Timing algorithms and sleep modes
As shown in the figure below, the 4G LTE channel typically operates in an always-on signal transmission mode, sending cell-specific reference signals (CRSs). The CRS ensures cell coverage and a good user link. The CRS algorithm has less than one millisecond between each signal transmission, providing little chance for the base station to enter a sleep mode. Consequently, this algorithm offers limited possibility for LTE energy savings (upper trace). In contrast, the NR (lower trace) requires far fewer always-on transmissions. The result is more prolonged and deeper sleep periods when the data transmissions are little or none. This timing approach has a positive impact on the overall network energy consumption.

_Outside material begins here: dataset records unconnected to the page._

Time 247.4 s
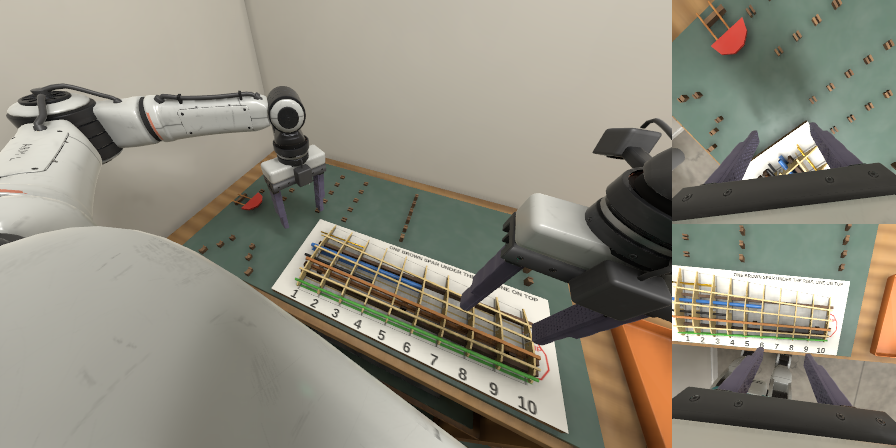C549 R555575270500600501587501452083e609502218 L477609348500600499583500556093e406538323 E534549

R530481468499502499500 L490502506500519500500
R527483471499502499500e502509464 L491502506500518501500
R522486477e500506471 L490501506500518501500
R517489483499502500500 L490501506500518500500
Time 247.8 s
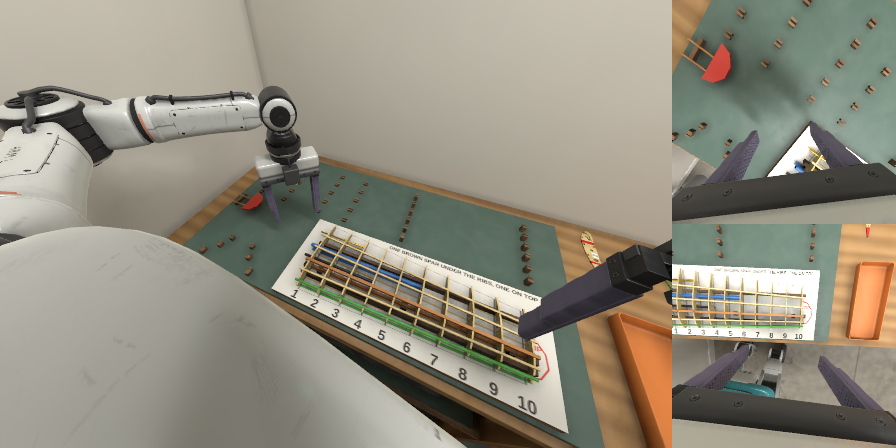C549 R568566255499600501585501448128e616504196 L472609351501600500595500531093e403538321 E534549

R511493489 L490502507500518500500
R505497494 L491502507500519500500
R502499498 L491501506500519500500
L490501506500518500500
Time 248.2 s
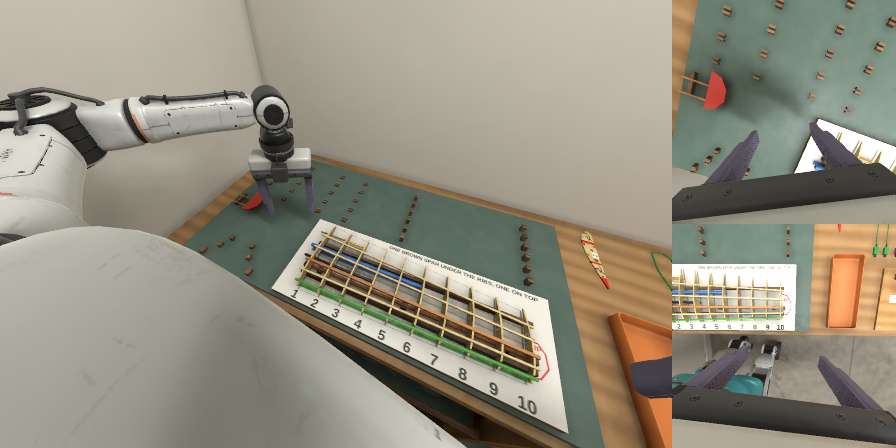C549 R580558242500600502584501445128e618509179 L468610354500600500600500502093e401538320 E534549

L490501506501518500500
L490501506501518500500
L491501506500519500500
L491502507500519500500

New Radio’s timing approach: A positive impact on overall network energy consumption
The Long Term Evolution (LTE) idle mode power (upper trace) is busy performing always-on transmission activities. In contrast to the LTE curve, the New Radio (NR) idle mode power curve is approximately four times faster and only performs essential LTE actions.
New network protocols
The new 5G network protocols reduce power consumption with compressed data packet payloads which, in turn, also reduces the traffic volume. Additionally, the system separates the user and controls traffic to create a reduction in network chatter. The traffic reduction and control packet elimination lead to substantially more idle periods and more extended sleep mode periods.
The Multipath Transmission Control Protocol (MPTCP) is an ongoing effort to support Transmission Control Protocol (TCP) connections. MPTCP increases network efficiency and reduces packet retransmits. All these protocols work collaboratively to reduce overall energy consumption.
Hardware modernization
The 5G standard now includes the critical technical enablers for better energy performance: ultra-lean design and massive multiple-in and multiple-out (MIMO). Massive MIMO and beamforming techniques increase network coverage and provide higher capacity to address the number of site installations required. Beamforming is being used in cellular base station traffic-signaling systems and identifies a particular user’s most efficient data-delivery route. In the process, beamforming reduces nearby user interference. There are several ways to implement it in 5G networks depending on the situation and the technology. These enhancements provide extended network coverage in a sustainable and resource-efficient way, reducing the total cost of ownership for service providers.
All in all, these power reduction strategies for 5G working together will truly usher in 21st Century Radio.